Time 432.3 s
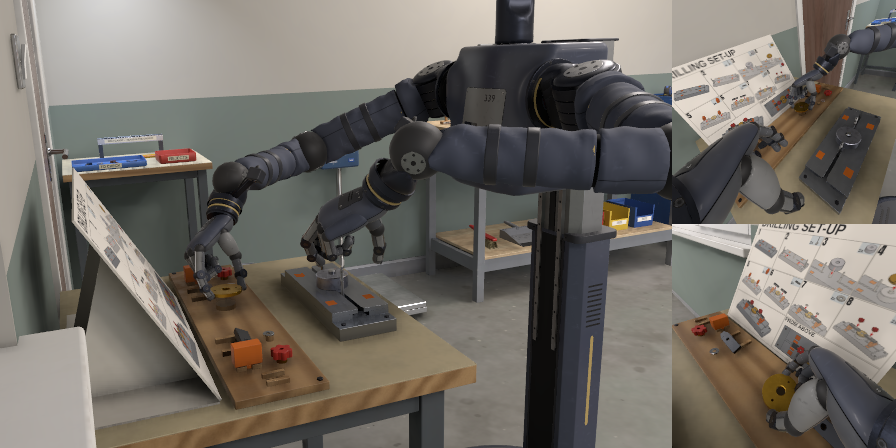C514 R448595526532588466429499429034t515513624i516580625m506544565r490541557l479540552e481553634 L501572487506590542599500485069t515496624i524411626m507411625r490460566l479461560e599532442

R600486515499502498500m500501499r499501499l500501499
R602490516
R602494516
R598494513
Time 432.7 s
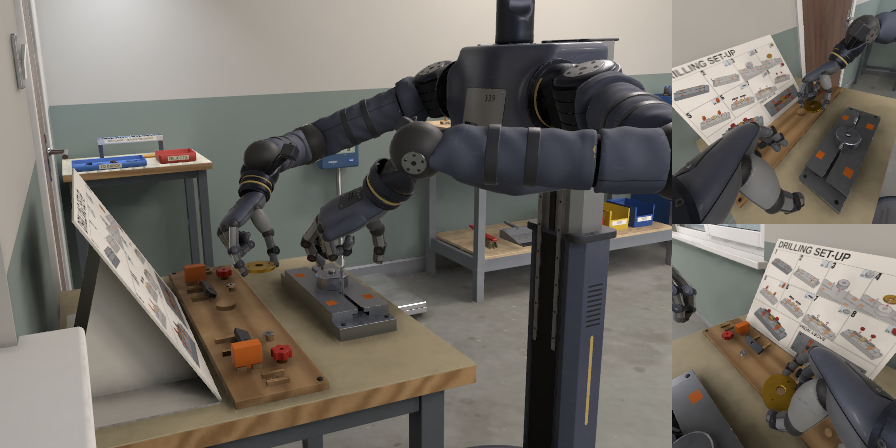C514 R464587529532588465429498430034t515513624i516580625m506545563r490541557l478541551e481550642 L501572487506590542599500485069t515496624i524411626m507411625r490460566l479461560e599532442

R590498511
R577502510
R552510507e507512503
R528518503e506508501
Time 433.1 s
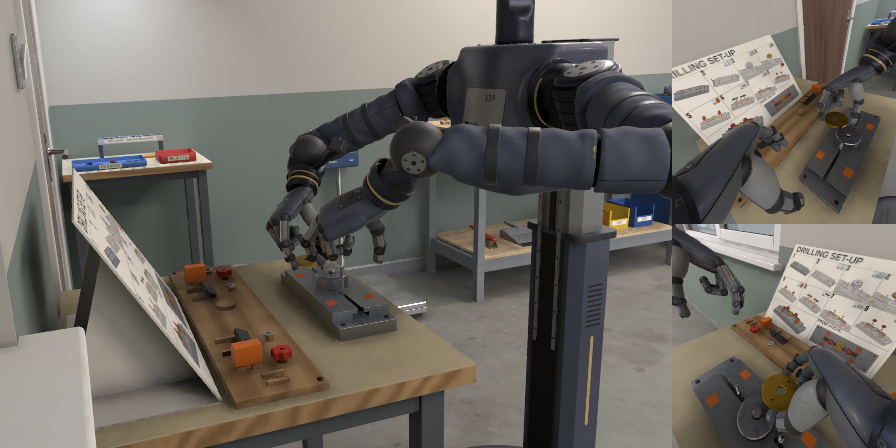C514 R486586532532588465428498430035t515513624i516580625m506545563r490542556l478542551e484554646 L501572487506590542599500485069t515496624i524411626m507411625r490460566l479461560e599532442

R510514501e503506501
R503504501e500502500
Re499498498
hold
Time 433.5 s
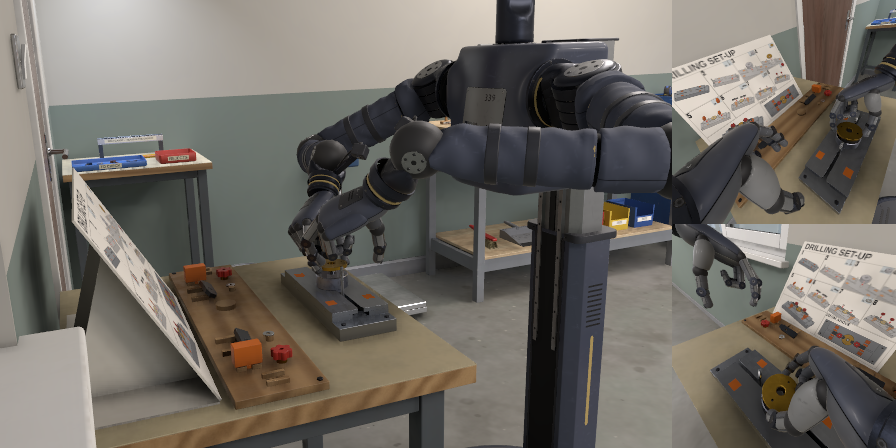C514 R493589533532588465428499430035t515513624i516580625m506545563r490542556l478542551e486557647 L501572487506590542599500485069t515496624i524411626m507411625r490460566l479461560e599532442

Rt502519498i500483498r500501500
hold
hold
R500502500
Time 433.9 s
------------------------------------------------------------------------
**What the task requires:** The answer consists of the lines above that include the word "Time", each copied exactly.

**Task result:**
Time 432.3 s
Time 432.7 s
Time 433.1 s
Time 433.5 s
Time 433.9 s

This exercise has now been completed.